Nina Dante : We have worked together for a long time, and your music has meant very much to me: it was your Solo es real la niebla in 2011 that exploded my love of performing new music. What a thrilling experience to train my voice to do things it didn't know it was capable of, to expand my vision of beauty and music, and to realize art that required my full creative and mental force! I am curious what it is like from a composer's perspective to work with a performer over such a long period of time. To what extent does your knowledge of my instrument and interests have an effect on what you choose to write? How does this collaboration manifest in Mythologies?

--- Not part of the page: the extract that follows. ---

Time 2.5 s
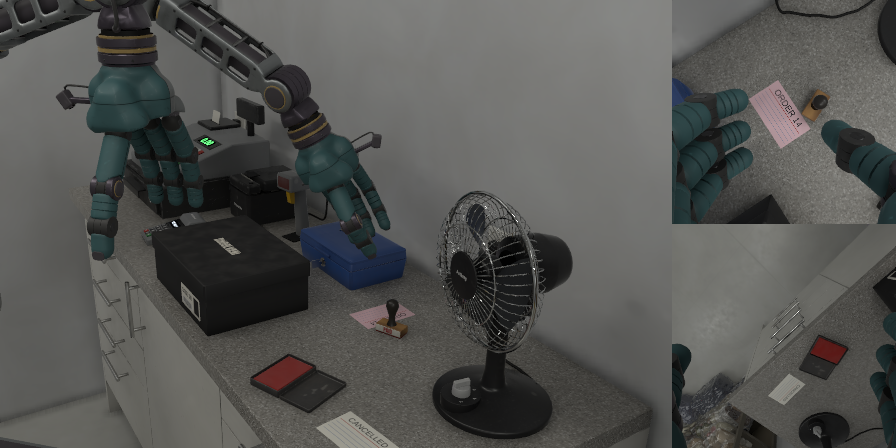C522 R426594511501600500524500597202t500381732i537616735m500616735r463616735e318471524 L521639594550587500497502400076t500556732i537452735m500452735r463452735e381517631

Pablo Chin : First of all, there is no greater joy for me to know that what I do, what I believe in and what has transformed my understanding of life and my life itself has the power to transform other people’s life for better (hopefully not for worse!). As much as I tremendously enjoy working with “specialists” in new music to whom you do not have to explain what a certain notation means or how to perform certain “extended technique,” working with musicians who have never performed a “jet whistle” or who have never sung in vocal fry, or played a multiphonic, and overall who did not know how to fit these new sounds within a coherent discourse or experiential format, seeing them taking the challenge and feeling rewarded afterwards; that for me gives lots of meaning to composing music that at times can raise doubts about how it contributes to the world.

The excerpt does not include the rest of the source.